At some point every project requires a bit of thought about how to store heterogeneous data-types. Lists of objects pop up constantly and there are several ways to deal with it, but my preferred way is to create behavioural super-type abstractions. My least favourite way, and the topic of this post, is using marker interfaces1.

Marker Interface Induced Pain

A general pattern I often see repeated with marker interfaces is to create an empty super-type interface so that specific sub-type interfaces can all be stored in a single container, like a List<T>. If this interface is meant to provide access to data from somewhere, the pattern might look like this:

interface IRemoteDataAccessor {}

interface IResourceDataAccessor<TResource> : IRemoteDataAccessor
{
    TResource Data { get; }
}

interface IResourceCollectionDataAccessor<TResource> : IRemoteDataAccessor
{
    TResource[] Data { get; }
}

Now the project can create behaviours based on the two sub-type interfaces and can still store a heterogeneous set of accessors into a homogeneous list using IRemoteDataAccessor.

IRemoteDataAccessor[] accessors = {
    new SomeResource(),
    new SomeResourceCollection()
};

Everything works just fine until the project needs to do something with those accessors. With no behaviour defined on IRemoteDataAccessor the compiler can do nothing to help you utilize the instances stored in the array and you must resort to down-casting and if-statements to achieve anything. The project becomes littered with code similar to the following example, which attempts to extract all the data out of the accessors2.

var elements = new List<object>();
foreach (IRemoteDataAccessor accessor in accessors)
{
    if (accessor is IResourceDataAccessor<object> d)
    {
        elements.Append(d.Data);
    }
    else if (accessor is IResourceCollectionDataAccessor<object> d)
    {
        elements.AddRange(d.Data);
    }
    else
    {
        throw new Exception("Unexpected data accessor type");
    }
}

This code is not type-safe and that else-block is a time-bomb waiting to explode; anybody can create a new accessor, add it to the list, and this code would have no idea what to do about it because IRemoteDataAccessor has no behavioural definition. All you can do with an instance of IRemoteDataAccessor is assign it to an object or safely down-cast it, to some other type.

Behavioural Refactoring

The sample above represents a structural archetype that occurs in projects where concrete functionality evolves over time without reevaluating the behaviours exposed by the project. It has very little to do with programmer ability and everything to do with deadlines, pressure, and all the other surrounding and confounding events of a professional software product. For many domains, the above solution works and is good enough to sell the product, but there are products where this kind of approach will not scale for customers.

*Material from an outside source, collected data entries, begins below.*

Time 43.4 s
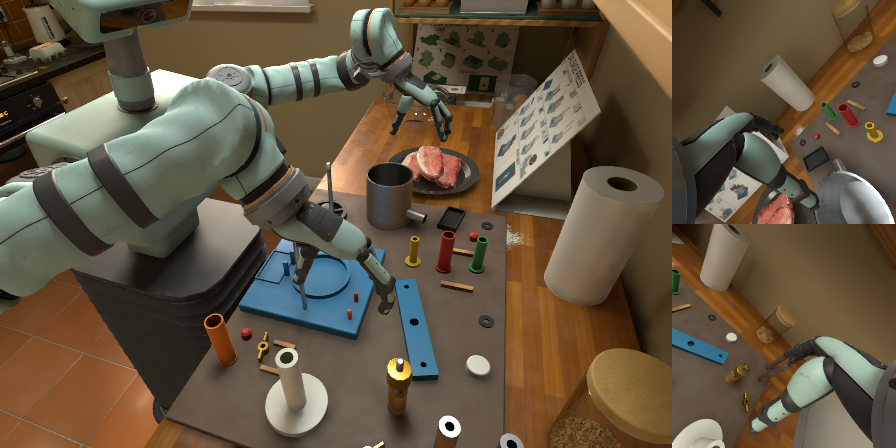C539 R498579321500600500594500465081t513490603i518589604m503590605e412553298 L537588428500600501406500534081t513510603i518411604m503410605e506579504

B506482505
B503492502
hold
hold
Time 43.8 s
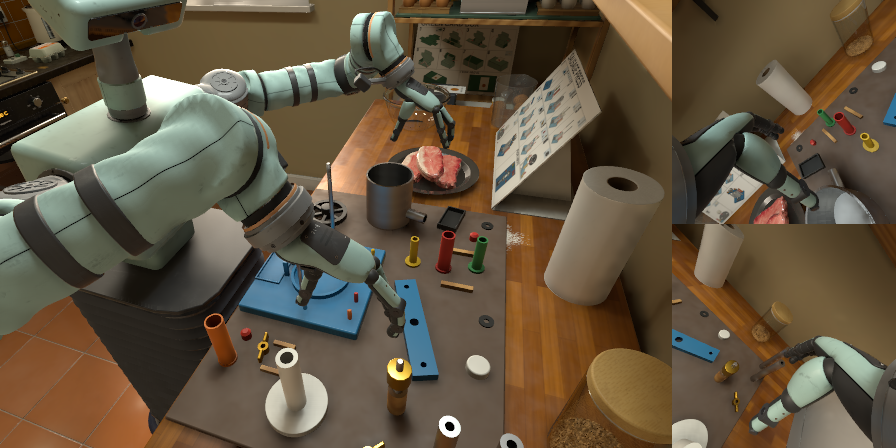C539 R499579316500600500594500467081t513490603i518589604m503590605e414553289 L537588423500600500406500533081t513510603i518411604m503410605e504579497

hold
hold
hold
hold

The root of the problem is that the super-type has no behaviour, but the project needs behaviour to be available on collections of the super-type. Related sub-type interfaces provide behaviour for individual instances of a concept, in this case fetching a resource or a collection of a resource. In fact, this example is describing a third possibility: no resource at all. If the problem of “obitain 0, 1, or many instances of a resource” is modelled via existing abstractions, like IEnumerable<T>, then the behavioural definitions become much clearer.

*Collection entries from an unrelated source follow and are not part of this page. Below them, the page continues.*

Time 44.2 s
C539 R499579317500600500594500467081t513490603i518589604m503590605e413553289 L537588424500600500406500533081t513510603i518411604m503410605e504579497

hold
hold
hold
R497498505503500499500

interface IRemoteDataAccessor<TResource>
{
    IEnumerable<TResource> Data { get; }
}

This interface now has behaviour, still provides type-safety within collections, and causes the sub-type interfaces to vanish, since they can be expressed using the IEnumerable<T> API.

IRemoteDataAccessor<object>[] accessors = {
    new SomeResource(),
    new SomeResourceCollection()
};

With a stable data access API and behaviour attached to the interface there is little complexity to writing that extraction for-loop above.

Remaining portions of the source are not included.